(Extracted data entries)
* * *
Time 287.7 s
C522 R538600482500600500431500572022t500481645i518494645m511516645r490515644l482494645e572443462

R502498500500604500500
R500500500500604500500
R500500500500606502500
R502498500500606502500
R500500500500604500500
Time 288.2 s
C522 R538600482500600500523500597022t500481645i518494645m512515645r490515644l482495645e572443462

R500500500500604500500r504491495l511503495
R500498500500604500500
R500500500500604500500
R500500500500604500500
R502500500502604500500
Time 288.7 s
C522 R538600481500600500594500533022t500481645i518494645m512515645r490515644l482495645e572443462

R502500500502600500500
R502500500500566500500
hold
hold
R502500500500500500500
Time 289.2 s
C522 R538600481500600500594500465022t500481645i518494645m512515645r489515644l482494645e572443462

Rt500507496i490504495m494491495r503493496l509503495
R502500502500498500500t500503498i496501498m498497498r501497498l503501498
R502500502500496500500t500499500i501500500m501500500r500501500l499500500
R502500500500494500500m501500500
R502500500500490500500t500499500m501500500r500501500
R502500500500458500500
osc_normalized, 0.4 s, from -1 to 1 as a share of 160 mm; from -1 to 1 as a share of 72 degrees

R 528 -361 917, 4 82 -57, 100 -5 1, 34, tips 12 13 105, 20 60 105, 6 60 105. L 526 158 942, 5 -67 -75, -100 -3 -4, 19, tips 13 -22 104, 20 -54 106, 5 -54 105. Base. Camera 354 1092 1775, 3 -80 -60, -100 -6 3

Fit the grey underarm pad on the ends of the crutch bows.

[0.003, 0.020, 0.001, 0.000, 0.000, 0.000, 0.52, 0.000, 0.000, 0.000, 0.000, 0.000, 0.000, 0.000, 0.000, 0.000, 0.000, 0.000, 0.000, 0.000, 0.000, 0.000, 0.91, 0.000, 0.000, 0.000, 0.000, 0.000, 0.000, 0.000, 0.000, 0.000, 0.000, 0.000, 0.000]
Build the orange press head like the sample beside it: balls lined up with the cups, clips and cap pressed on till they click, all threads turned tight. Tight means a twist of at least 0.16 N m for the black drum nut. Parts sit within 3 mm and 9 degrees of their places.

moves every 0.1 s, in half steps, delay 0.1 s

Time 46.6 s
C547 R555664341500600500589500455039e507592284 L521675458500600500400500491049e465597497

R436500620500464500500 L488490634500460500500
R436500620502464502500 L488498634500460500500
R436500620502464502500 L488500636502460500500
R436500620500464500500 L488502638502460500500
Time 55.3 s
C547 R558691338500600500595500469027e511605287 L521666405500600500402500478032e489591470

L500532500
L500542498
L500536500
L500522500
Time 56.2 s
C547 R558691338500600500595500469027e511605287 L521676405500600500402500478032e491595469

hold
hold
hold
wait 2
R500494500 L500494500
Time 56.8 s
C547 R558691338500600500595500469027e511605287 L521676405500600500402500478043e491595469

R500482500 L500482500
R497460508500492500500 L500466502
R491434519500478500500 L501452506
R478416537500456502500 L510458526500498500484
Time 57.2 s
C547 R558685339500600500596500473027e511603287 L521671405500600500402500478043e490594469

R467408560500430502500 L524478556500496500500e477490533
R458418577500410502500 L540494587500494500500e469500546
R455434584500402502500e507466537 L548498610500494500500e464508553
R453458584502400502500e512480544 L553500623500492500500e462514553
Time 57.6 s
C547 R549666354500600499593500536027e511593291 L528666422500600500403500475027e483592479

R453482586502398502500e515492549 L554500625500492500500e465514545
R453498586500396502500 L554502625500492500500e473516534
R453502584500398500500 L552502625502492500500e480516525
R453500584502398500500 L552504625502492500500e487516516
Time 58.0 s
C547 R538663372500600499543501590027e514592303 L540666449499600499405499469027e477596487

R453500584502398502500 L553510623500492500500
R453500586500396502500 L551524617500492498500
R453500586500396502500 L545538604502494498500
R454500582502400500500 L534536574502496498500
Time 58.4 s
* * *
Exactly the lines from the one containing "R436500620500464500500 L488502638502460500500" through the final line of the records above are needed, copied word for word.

R436500620500464500500 L488502638502460500500
Time 55.3 s
C547 R558691338500600500595500469027e511605287 L521666405500600500402500478032e489591470

L500532500
L500542498
L500536500
L500522500
Time 56.2 s
C547 R558691338500600500595500469027e511605287 L521676405500600500402500478032e491595469

hold
hold
hold
wait 2
R500494500 L500494500
Time 56.8 s
C547 R558691338500600500595500469027e511605287 L521676405500600500402500478043e491595469

R500482500 L500482500
R497460508500492500500 L500466502
R491434519500478500500 L501452506
R478416537500456502500 L510458526500498500484
Time 57.2 s
C547 R558685339500600500596500473027e511603287 L521671405500600500402500478043e490594469

R467408560500430502500 L524478556500496500500e477490533
R458418577500410502500 L540494587500494500500e469500546
R455434584500402502500e507466537 L548498610500494500500e464508553
R453458584502400502500e512480544 L553500623500492500500e462514553
Time 57.6 s
C547 R549666354500600499593500536027e511593291 L528666422500600500403500475027e483592479

R453482586502398502500e515492549 L554500625500492500500e465514545
R453498586500396502500 L554502625500492500500e473516534
R453502584500398500500 L552502625502492500500e480516525
R453500584502398500500 L552504625502492500500e487516516
Time 58.0 s
C547 R538663372500600499543501590027e514592303 L540666449499600499405499469027e477596487

R453500584502398502500 L553510623500492500500
R453500586500396502500 L551524617500492498500
R453500586500396502500 L545538604502494498500
R454500582502400500500 L534536574502496498500
Time 58.4 s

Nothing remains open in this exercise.